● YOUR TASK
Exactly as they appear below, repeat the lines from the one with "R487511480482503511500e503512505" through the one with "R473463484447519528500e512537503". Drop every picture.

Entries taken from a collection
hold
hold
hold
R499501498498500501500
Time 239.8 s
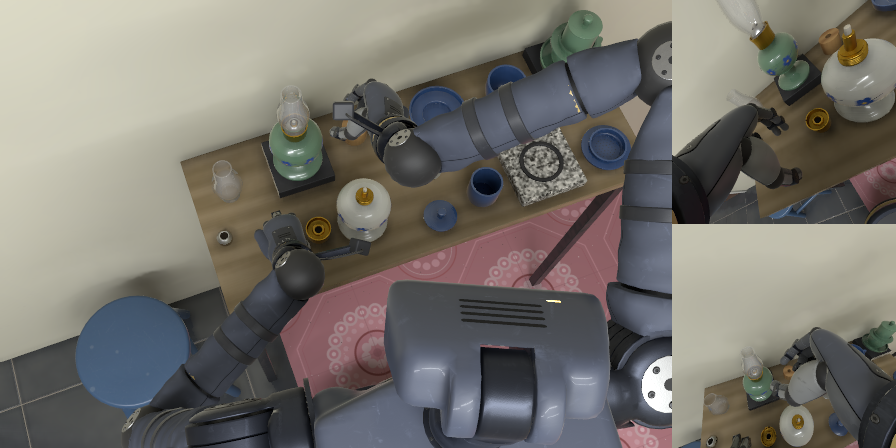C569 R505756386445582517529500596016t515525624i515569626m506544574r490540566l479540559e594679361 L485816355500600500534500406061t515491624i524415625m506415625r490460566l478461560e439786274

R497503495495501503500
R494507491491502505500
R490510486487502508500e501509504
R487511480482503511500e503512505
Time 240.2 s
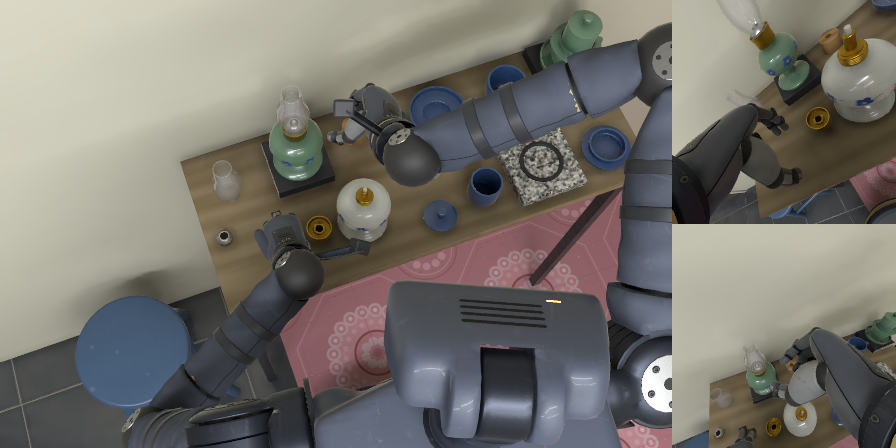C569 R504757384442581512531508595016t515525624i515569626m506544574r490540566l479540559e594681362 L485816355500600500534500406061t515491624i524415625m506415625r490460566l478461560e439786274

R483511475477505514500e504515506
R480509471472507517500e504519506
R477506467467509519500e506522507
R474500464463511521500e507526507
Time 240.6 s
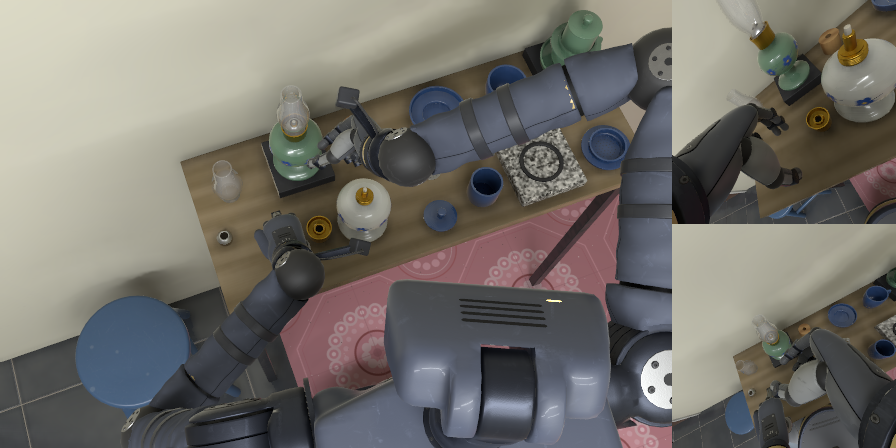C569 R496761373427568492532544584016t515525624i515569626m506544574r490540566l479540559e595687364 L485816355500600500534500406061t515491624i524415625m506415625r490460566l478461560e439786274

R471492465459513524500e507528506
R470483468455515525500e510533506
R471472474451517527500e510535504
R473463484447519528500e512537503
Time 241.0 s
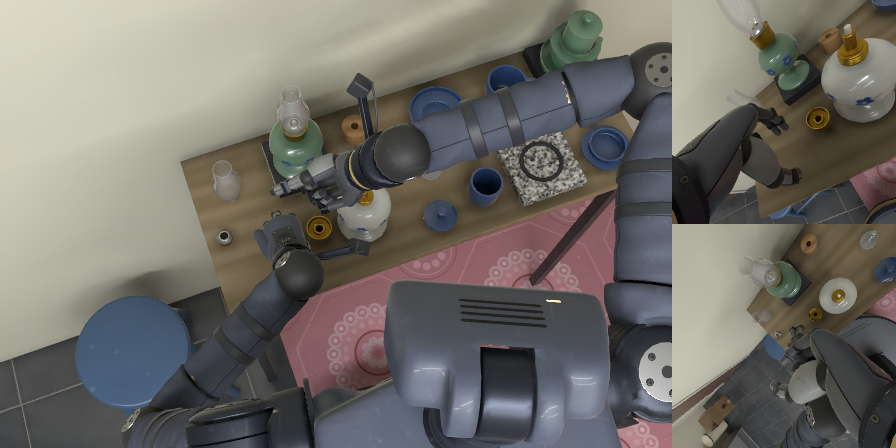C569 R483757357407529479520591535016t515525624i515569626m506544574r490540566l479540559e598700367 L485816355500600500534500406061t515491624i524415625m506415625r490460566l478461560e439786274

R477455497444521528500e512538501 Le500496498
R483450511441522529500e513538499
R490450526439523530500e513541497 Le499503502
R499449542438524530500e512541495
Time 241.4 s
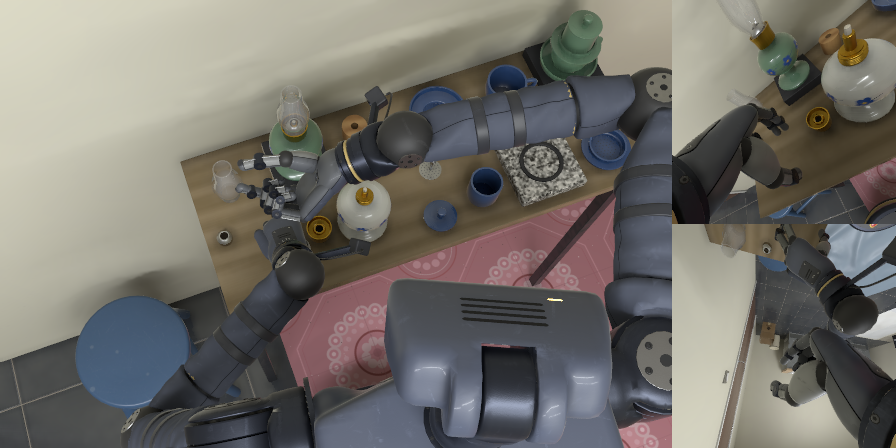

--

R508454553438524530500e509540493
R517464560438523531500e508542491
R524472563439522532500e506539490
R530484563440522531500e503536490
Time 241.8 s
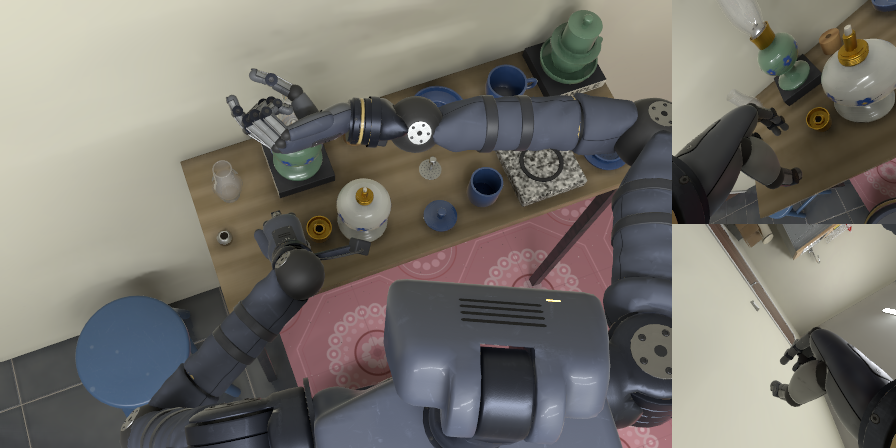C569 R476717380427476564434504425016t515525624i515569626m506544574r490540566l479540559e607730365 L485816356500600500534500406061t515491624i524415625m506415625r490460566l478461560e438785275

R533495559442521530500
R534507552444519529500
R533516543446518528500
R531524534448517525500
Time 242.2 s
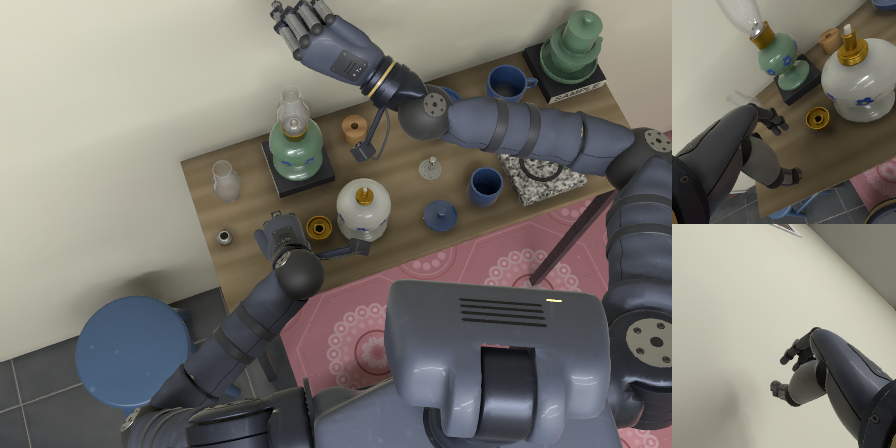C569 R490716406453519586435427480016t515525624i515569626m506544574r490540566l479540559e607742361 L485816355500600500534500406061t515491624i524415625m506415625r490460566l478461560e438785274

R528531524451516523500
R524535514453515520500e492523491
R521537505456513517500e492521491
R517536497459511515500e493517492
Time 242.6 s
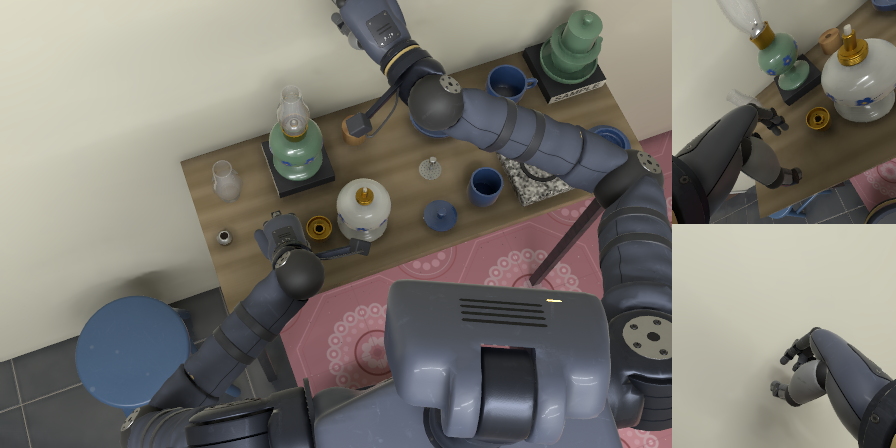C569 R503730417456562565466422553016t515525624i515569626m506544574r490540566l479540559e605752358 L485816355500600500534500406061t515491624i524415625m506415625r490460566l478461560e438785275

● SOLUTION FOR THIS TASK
R487511480482503511500e503512505
Time 240.2 s
C569 R504757384442581512531508595016t515525624i515569626m506544574r490540566l479540559e594681362 L485816355500600500534500406061t515491624i524415625m506415625r490460566l478461560e439786274

R483511475477505514500e504515506
R480509471472507517500e504519506
R477506467467509519500e506522507
R474500464463511521500e507526507
Time 240.6 s
C569 R496761373427568492532544584016t515525624i515569626m506544574r490540566l479540559e595687364 L485816355500600500534500406061t515491624i524415625m506415625r490460566l478461560e439786274

R471492465459513524500e507528506
R470483468455515525500e510533506
R471472474451517527500e510535504
R473463484447519528500e512537503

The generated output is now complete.